I’m new to XML parsing and am using elementtree to parse
a very simple xml file that is similar to the one below:
<groceries>
<category name=”fruit”>
<item name=”apple” number=”8”/>
<item name=”banana” number=”12”/>
</cagetory>
<category name=”frozen”>
<item name=”icecream” flavor=”chocolate”
number=”1”/>
<item name=”pizza” make=”tombstone”
type=”cheese” number=”3”/>
</category>
</groceries>
Basically I am just trying to parse out the values
and do something with them in my program. I’d like to define what the “correct”

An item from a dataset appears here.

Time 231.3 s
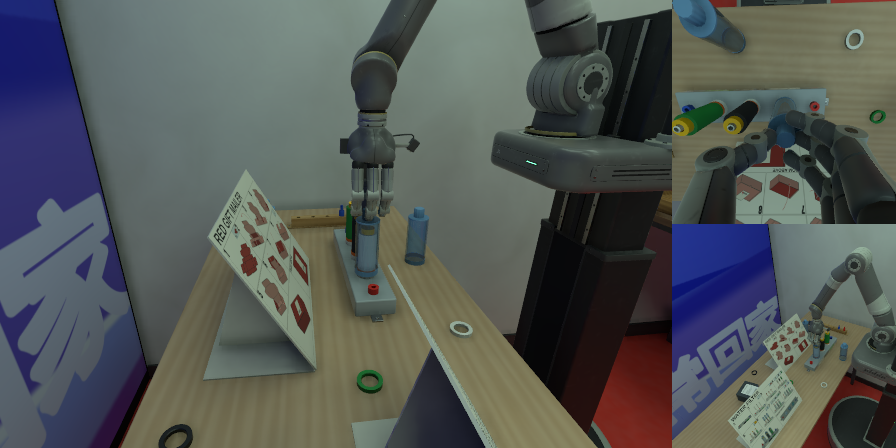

syntax for this file is and have it checked automatically. For example, in
this simple example I’d like to check that only a single type of
subelement is allowed under <groceries>, namely <category> And
that a only a single type of sublement is allowed under <cagetory>,
namely <item>. Further, I’d like to check that <item> can
have the attributes ‘name’ and ‘number’, but no
others. Etc, etc.
Right now I am using elementtree to check this
within my program. IE, I traverse the tree and make sure the xml meets the
specifications. Based on my reading, it seems that I can use a DTD or scheme
to define the “grammar” of my xml, but I can’t figure out how
to actually set this up. It seems like I should just be able to specify my DTD
or Schema and then call ElementTree’s parse method and Elementtre should
just give me errors if the xml doesn’t conform to the rules. Maybe
Elementtree just doesn’t support this? I see some doc that says lxml
supports schema’s, will lxml do this for me?
What are other folks doing to deal with this? It
seems like such an obvious need, yet when I google I don’t find anything
pointing me to a simple solution.
Thanks!
Margie